Bank Accused of Overlooking Warning Signs, Assisting Con Artists in a $20,000,000 Pig Farming Romance Scam Involving Citibank
In a significant legal development, a Texas man, Michael B. Zidell, has filed a lawsuit against Citibank, accusing the bank of enabling scammers in a $20 million pig butchering scheme involving non-fungible tokens (NFTs) on a website called OpenrarityPro.com.
The lawsuit, which claims that Citibank ignored numerous red flags and provided substantial assistance to the scammers, has highlighted issues of due diligence and potential aider and abettor liability.
Pig butchering scams, a type of cybercrime, typically involve scammers building trust with victims, often using romantic relationships or investment opportunities, to convince them to invest in fraudulent schemes. In this case, Zidell was contacted on Facebook by someone claiming to be a California business owner named Carolyn Parker, who alleged to have made millions of dollars in investment gains from NFTs on OpenrarityPro.com.
However, the website later disappeared, and Zidell began to suspect he was the victim of fraud. The scam involved gaining the victim's trust and convincing them to invest digital assets or cash into fraudulent websites. Zidell sent 43 wire transfers totalling $20 million to different accounts, including one Citibank account called Guju, Inc. The account received wire transfers that exceeded the stated annual revenue of Guju, Inc. by more than 12 times.

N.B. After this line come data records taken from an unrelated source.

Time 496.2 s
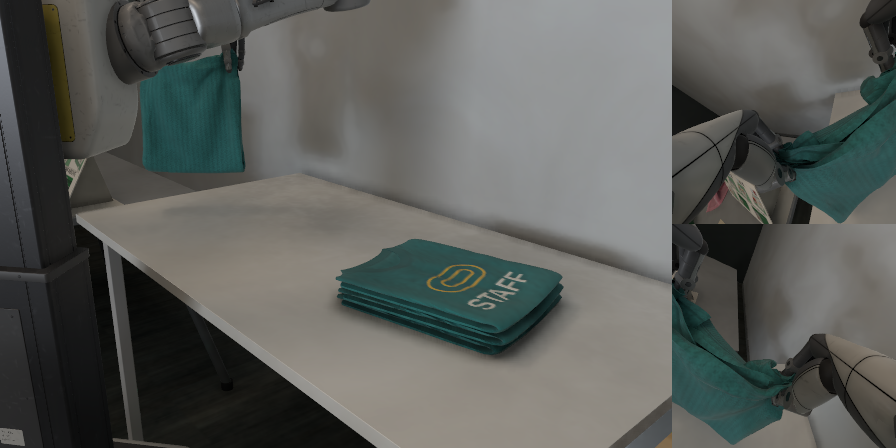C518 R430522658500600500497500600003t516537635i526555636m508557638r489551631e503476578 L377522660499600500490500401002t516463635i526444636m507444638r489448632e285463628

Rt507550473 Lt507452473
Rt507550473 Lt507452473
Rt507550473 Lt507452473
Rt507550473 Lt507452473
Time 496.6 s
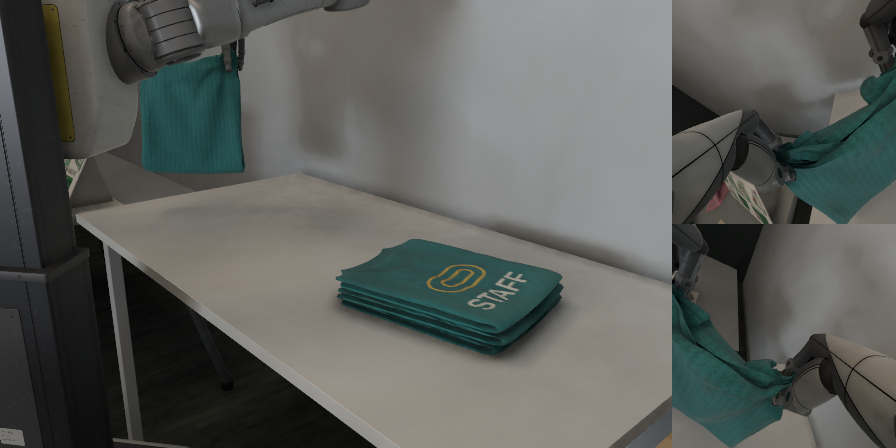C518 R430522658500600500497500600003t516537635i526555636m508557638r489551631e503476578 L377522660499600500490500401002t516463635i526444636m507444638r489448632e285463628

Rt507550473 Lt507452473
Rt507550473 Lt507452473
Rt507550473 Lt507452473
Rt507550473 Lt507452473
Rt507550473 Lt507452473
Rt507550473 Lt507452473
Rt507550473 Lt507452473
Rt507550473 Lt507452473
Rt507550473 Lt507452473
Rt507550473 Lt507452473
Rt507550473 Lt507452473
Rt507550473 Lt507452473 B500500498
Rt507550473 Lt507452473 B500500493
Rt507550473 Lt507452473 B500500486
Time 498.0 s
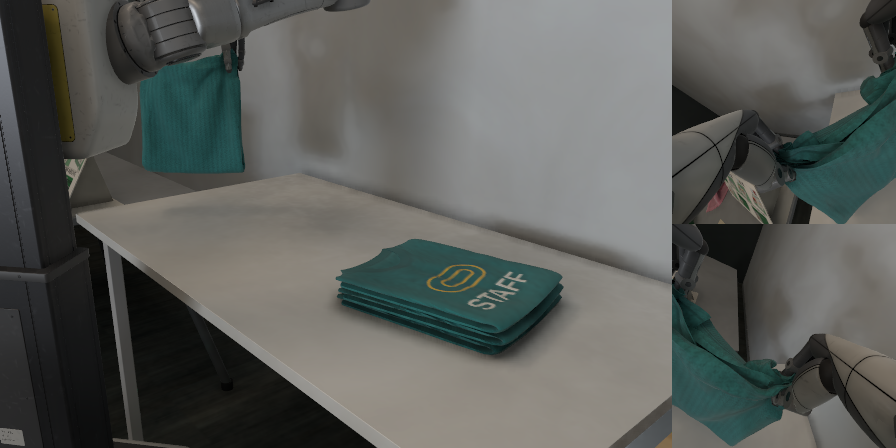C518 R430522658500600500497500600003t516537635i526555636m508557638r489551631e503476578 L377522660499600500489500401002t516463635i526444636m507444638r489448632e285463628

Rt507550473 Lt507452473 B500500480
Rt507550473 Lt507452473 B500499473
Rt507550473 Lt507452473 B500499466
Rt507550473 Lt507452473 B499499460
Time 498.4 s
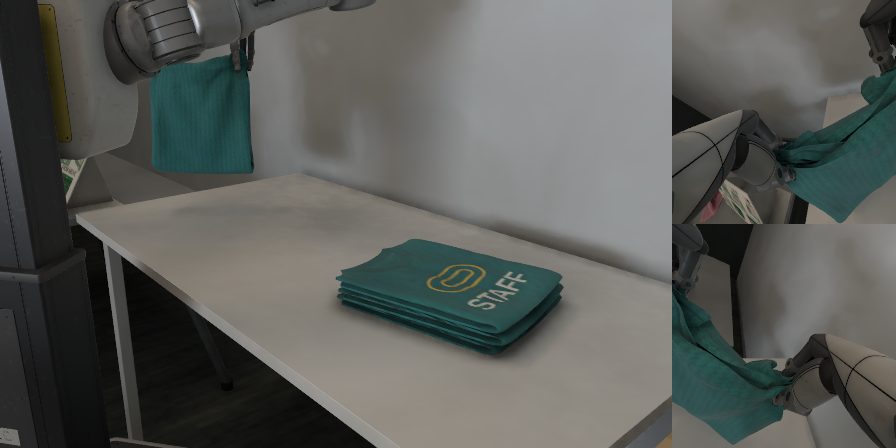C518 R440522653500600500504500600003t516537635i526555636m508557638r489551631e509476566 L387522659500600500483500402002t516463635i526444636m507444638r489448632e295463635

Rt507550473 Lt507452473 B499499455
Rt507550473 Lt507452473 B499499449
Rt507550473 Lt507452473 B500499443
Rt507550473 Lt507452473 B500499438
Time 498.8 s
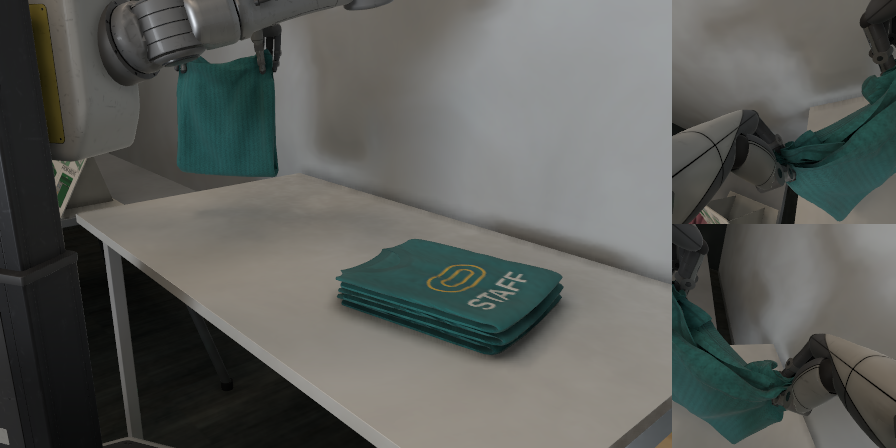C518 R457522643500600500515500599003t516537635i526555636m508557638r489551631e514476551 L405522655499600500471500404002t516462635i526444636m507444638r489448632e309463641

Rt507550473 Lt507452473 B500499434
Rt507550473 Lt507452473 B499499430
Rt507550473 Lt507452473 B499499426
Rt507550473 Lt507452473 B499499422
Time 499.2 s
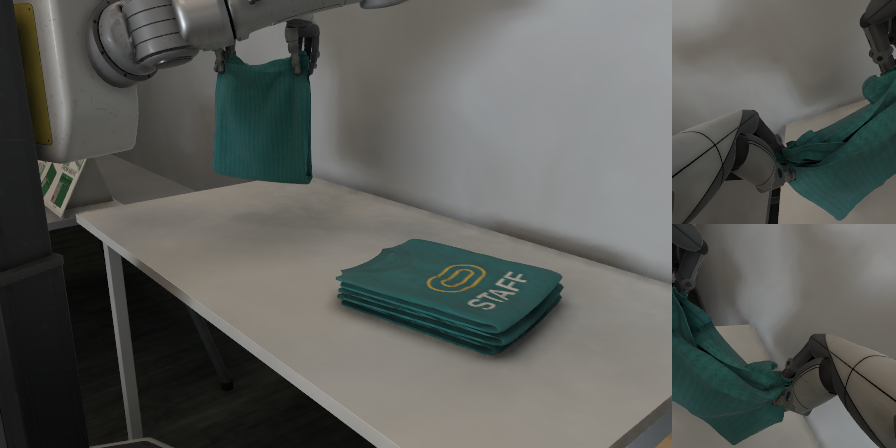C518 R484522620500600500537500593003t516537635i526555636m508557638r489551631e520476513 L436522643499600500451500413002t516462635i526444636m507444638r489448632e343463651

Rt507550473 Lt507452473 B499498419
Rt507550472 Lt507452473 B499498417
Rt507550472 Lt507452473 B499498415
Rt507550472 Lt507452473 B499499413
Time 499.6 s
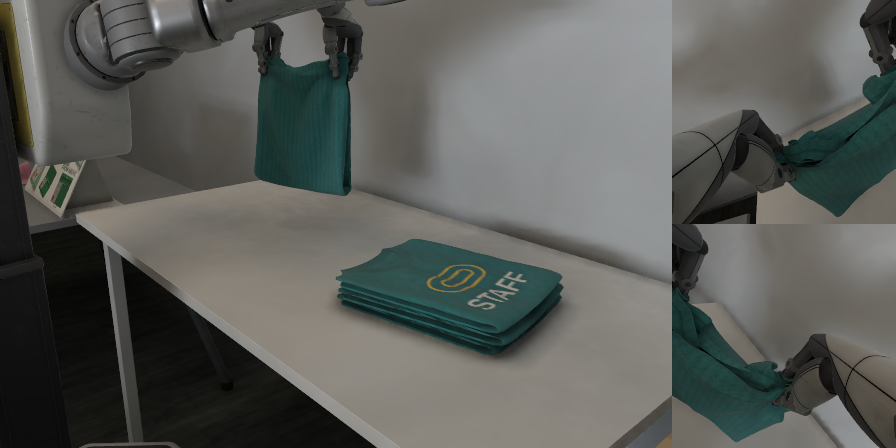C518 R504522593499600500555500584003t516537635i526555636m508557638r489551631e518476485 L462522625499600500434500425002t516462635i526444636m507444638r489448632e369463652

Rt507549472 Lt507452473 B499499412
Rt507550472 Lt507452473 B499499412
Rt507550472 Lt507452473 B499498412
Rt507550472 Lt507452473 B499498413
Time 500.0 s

The lawsuit against Citibank suggests that the bank may have failed to conduct adequate due diligence on transactions that were suspicious in nature, such as multiple large wire transfers to different accounts. This oversight, according to Zidell's lawyers, constitutes aider and abettor liability, as the bank is alleged to have knowingly facilitated fraudulent transactions.

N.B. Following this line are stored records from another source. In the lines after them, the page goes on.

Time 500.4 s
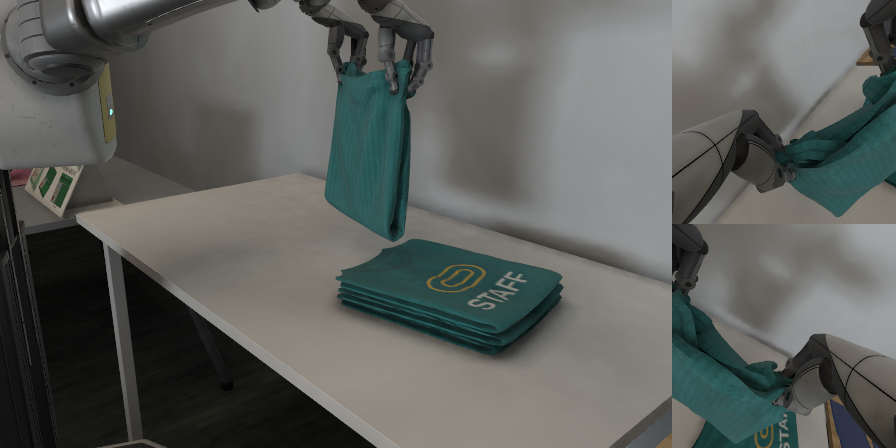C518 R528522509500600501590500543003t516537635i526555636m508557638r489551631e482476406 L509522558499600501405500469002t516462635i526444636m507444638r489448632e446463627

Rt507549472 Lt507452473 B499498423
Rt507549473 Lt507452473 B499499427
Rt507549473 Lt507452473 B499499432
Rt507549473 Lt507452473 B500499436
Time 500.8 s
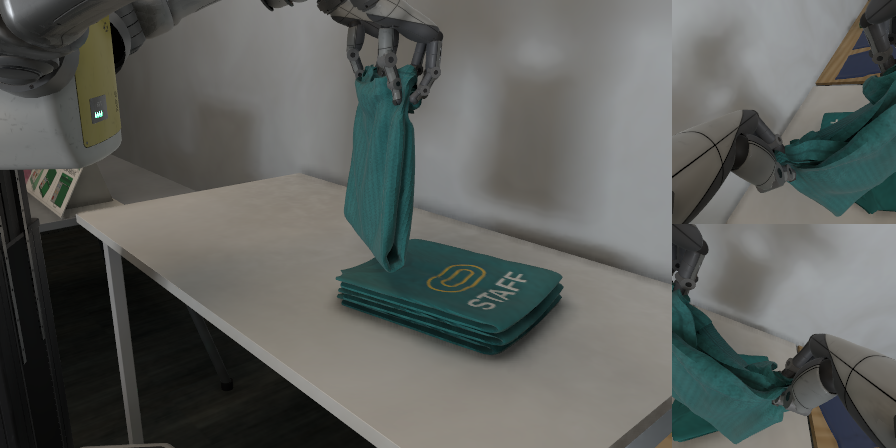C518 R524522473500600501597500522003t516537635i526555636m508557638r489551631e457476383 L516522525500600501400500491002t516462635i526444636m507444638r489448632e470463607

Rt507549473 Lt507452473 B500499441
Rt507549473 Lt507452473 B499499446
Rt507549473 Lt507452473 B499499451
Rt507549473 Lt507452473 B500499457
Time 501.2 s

The case against Citibank has significant implications for crypto investments. It underscores the need for financial institutions to enhance their oversight and compliance measures to detect and prevent fraudulent activities involving cryptocurrencies and NFTs. As crypto investments become more mainstream, the responsibility on banks to protect customers from such scams is likely to increase, with potential legal consequences for failures to do so.

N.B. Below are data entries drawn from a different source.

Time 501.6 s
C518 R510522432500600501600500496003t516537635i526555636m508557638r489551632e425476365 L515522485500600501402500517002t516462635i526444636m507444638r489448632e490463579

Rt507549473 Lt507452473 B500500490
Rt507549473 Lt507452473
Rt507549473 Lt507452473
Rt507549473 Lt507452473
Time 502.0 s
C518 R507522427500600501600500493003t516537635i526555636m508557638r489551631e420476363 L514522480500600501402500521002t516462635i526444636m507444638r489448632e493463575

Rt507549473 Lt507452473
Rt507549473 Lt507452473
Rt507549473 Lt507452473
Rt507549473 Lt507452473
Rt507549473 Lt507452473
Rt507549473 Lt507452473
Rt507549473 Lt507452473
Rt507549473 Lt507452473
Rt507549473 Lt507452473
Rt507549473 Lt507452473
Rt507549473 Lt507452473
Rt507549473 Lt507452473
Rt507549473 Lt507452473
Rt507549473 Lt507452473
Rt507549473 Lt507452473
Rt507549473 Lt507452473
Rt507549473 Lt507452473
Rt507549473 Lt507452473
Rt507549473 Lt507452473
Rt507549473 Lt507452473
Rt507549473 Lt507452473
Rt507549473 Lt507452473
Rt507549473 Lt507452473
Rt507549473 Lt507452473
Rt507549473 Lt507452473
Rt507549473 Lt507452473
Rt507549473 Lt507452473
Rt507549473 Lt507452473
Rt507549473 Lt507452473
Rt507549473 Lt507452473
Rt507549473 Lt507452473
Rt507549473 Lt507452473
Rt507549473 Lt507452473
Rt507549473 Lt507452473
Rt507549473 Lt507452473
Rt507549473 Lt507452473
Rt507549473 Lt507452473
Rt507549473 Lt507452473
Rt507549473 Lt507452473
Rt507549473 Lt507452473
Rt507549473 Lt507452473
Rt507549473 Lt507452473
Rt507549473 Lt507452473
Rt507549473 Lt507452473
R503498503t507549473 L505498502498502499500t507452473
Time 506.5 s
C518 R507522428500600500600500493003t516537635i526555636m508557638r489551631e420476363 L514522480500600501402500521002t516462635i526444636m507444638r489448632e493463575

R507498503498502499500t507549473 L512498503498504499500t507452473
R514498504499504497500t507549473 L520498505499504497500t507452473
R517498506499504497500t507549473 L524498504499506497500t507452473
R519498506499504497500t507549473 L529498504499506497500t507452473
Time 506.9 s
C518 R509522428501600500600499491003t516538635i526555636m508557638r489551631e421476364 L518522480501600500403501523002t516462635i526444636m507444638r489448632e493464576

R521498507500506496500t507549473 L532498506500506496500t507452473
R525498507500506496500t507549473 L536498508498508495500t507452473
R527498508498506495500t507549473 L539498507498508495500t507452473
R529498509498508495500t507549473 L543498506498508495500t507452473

This lawsuit is part of a broader trend where victims of pig butchering scams are suing banks for alleged failures to comply with anti-money laundering laws and for lax due diligence. Other cases have involved banks like DBS and Hang Seng Bank, indicating that financial institutions worldwide are facing scrutiny for their roles in facilitating such scams.
Meanwhile, in the world of cryptocurrencies, other developments are taking place. The Open Platform, for instance, has achieved a $1 billion valuation, marking it as the first Unicorn in the Web 3.0 ecosystem. P2P.org has introduced native ETH staking to Ledger Live globally, while JPMorgan is set to launch a USD-backed deposit token on Base, with Coinbase's layer-2 scaler rolling out support for Cardano and Litecoin. These developments underscore the growing importance and acceptance of cryptocurrencies in the global financial landscape.
References: [1] Law360. (2022, May 3). Texas Man Sues Citibank Over $20M NFT Scam. Retrieved from https://www.law360.com/articles/1527558/texas-man-sues-citibank-over-20m-nft-scam [2] Coindesk. (2022, May 4). Texas Man Sues Citibank Over $20 Million NFT Scam. Retrieved from https://www.coindesk.com/business/2022/05/04/texas-man-sues-citibank-over-20-million-nft-scam/ [3] Decrypt. (2022, May 4). Texas Man Sues Citibank Over $20 Million NFT Scam. Retrieved from https://decrypt.co/99141/texas-man-sues-citibank-over-20-million-nft-scam
- The lawsuit against Citibank, involving a $20 million pig butchering scam using non-fungible tokens (NFTs), has accentuated the need for banks to intensify their due diligence and compliance measures in the cryptocurrency (digital asset) and blockchain industry, particularly in the areas of banking and insurance.
- As the cryptocurrency industry expands and becomes more mainstream, financial institutions are increasingly accountable for detecting and preventing fraudulent activities involving altcoins, NFTs, and other digital assets, with potential aider and abettor liability if they fail to do so.
- In the broader context, this lawsuit against Citibank is part of a growing trend, with victims of similar scams filing lawsuits against banks for alleged breaches of anti-money laundering laws and negligence in due diligence, indicating that financial institutions worldwide face escalating scrutiny for their roles in facilitating such scams.